The ledger ($L$) owner checks a transaction ($TX$) with the following steps:

Verify that the signature on TX (the transaction) matches with the public key of the sender.
Verify that the sender has bitcoins sent to them from somewhere in $L$ (i.e. they actually have money to spend)
Verify that the sum of amounts received by the sender in $L$ total to the amount being sent

If any of these verifications fail, the transaction will not be posted to the ledger and it will be as if it never happened in the first place.

Properties of the Ledger #

The ledger is:

publicly visible,
append only,
immutable.

Bitcoin uses a hash chain (also known as a blockchain). Each transaction has a collision-resistant hash, and each block’s hash includes the hash of the previous block.

Given $H(i)$ and all of the blocks $1...i$, Alice can verify that the previous blocks are not compromised.

Decentralized Blockchain #

In Bitcoin, every participant stores a copy of the blockchain (so there is no central party). When a new transaction is made, it is broadcast to everyone.

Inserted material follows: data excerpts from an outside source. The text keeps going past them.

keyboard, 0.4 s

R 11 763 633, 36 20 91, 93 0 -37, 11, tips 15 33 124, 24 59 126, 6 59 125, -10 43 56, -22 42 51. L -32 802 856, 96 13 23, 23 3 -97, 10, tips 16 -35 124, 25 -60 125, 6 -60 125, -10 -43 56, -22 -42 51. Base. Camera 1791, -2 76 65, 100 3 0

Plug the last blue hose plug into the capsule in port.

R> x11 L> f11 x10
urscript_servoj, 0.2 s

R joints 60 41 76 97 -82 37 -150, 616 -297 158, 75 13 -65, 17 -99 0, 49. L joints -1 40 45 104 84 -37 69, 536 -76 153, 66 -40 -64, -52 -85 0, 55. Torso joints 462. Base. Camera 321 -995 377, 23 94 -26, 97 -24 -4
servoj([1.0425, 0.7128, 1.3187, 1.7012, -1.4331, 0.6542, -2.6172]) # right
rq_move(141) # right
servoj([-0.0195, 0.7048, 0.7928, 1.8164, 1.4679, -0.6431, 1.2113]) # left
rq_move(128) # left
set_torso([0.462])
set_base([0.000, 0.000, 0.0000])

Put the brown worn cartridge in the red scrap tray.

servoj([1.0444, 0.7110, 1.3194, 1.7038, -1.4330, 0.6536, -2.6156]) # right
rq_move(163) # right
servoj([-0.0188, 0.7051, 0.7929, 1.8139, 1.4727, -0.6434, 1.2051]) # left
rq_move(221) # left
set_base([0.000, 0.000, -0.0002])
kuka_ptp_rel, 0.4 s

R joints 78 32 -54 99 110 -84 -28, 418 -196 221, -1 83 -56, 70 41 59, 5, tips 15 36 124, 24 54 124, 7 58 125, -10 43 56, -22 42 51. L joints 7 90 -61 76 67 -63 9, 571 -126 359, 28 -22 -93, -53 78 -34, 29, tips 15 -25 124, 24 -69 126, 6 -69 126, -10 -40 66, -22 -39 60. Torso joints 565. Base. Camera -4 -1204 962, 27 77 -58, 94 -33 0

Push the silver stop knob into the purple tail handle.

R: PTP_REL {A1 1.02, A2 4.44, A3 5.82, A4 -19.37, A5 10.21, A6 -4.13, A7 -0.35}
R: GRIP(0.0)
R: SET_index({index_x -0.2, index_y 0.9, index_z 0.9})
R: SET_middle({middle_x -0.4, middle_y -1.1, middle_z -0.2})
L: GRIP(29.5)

Every node checks the transaction and creates a new block if valid. To reach consensus, the majority of participants must agree on the blockchain.

Not everyone is allowed to add blocks; only miners. Only the miner that solves the proof of work puzzle can add a block.
- This puzzle is typically finding a random number when, appended to the block data and hashed, creates a hash starting with $N$ number of zero bits. (H(block || random number) = 00000…000423ba5c…)
- The longest correct chain is always preferred. Even if some malicious miners fork the chain and remove transactions, they should eventually lose to the honest miners.
- Miners are rewarded when they successfully append a block.
- Mining frequency is about 10 minutes; if more or fewer miners are active, then the difficulty of the problem can be adjusted to keep the time consistent.
Due to forks, it is not guaranteed that all transactions will be persisted. To be sure, most people wait 6 transactions before confirming, since the chance of this being forked is very low.